The war-god didn't require worship. Only justice. And now, for the first time in centuries, the supernatural creatures of Nigeria had agreed to be just.
It wouldn't last. Ifeanyi knew that. But it would buy time.
Time for the boy in Warri to grow. Time for the world to adjust. Time for whatever was coming to reveal itself.
Femi Balogun — Ibadan, Police Headquarters
Inspector Femi Balogun had investigated murders for fifteen years, but he'd never seen a body like this.
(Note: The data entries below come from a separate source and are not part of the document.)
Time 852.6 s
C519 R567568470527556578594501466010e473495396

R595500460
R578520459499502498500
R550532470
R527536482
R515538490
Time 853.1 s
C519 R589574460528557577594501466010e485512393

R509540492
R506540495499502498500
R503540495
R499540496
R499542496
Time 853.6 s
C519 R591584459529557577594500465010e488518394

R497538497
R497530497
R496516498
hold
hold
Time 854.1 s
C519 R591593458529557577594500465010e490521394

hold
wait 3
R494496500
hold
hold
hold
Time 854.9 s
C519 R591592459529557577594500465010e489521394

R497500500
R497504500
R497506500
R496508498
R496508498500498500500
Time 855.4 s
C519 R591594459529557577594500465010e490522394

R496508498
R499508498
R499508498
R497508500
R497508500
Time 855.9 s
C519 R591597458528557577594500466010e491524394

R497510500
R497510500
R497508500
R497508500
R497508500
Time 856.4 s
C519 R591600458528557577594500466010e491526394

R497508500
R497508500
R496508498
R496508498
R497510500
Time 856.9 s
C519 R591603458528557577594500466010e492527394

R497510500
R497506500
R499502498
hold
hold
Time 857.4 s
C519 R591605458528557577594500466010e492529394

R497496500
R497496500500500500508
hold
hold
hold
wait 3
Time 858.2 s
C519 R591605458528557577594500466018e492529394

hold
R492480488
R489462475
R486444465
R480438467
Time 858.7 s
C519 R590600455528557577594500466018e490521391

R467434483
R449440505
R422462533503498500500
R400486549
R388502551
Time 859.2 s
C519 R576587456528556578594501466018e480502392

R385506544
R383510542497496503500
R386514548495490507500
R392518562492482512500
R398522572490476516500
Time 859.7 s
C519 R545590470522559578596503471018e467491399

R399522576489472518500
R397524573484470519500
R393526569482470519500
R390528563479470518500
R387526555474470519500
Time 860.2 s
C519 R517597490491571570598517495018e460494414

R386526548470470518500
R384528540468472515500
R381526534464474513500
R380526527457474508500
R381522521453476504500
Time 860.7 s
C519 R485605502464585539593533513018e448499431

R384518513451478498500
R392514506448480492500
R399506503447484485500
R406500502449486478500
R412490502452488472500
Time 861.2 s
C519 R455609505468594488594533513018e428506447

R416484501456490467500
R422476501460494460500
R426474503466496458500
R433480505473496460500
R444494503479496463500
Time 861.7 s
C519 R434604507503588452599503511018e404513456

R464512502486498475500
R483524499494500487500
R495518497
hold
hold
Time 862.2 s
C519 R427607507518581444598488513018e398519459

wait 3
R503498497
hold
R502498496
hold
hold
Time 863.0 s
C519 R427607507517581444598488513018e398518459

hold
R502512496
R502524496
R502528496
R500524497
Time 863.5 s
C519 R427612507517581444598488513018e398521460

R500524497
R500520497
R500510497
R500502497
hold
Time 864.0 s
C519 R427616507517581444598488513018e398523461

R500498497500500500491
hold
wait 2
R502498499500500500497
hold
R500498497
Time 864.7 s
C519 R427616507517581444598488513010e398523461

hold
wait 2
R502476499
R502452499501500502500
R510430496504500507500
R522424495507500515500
The Leopard Clan elder had been found in a warehouse near the railway line, killed with methods that shouldn't exist: iron blade wrapped in red cloth, Egbesu prayers carved into the concrete floor. Ritual execution, performed with precision that spoke of training.
But Leopard Clan killed their own. That was their law. This was something else.
"Sir?" His partner, a young corporal named Ade, hovered at the door. "The preliminary report. And... something else."
Femi took the file, scanned it. The victim had been investigating "Iron Hand"—human militants who wanted to exterminate all supernaturals. But the murder method pointed to Egbesu worship, which meant shifter involvement, which meant...
"Sir, the something else." Ade's voice shook. "We found a shrine. In your office."
Femi went cold. He ran—upstairs, through corridors, to his own small office with its window overlooking Ibadan's brown hills. And there, beneath his desk, someone had built a shrine to corrupted Egbesu. Iron and blood and symbols that meant death to all who break the natural order .
A message. A threat. Or a frame.
Femi thought of the boy in Warri, the hybrid that rumors named as the center of everything. He thought of the Network, of Dr. Okonkwo's research, of the world tilting toward war.
He reached for his phone and dialed a number he'd been given by a contact who smelled of river water and old magic. "This is Femi Balogun," he said. "I need to speak to the ghost child's mother. Tell her the Iron Hand has infiltrated the police. Tell her they're coming for her son."
He didn't know if the message would reach Enebi Odoko. But he knew, with the certainty of a man who had spent his life hunting truth, that the war had begun.